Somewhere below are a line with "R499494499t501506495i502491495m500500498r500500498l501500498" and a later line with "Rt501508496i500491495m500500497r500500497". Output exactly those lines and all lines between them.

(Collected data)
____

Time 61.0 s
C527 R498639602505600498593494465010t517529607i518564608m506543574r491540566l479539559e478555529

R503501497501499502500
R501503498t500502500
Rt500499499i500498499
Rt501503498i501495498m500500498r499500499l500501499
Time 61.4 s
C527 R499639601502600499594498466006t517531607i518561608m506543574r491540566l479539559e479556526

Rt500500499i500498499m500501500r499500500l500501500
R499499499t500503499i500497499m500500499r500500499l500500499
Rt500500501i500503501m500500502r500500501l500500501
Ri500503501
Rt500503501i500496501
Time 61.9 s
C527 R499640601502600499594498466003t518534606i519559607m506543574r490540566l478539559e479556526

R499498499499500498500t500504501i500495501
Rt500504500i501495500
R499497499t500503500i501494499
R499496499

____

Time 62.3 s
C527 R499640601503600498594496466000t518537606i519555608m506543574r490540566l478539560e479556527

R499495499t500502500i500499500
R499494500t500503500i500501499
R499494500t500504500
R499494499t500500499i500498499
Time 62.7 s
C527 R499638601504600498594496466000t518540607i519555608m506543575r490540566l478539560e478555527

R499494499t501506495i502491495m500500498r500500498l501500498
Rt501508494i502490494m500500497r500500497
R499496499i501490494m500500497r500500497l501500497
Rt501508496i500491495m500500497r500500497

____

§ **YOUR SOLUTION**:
R499494499t501506495i502491495m500500498r500500498l501500498
Rt501508494i502490494m500500497r500500497
R499496499i501490494m500500497r500500497l501500497
Rt501508496i500491495m500500497r500500497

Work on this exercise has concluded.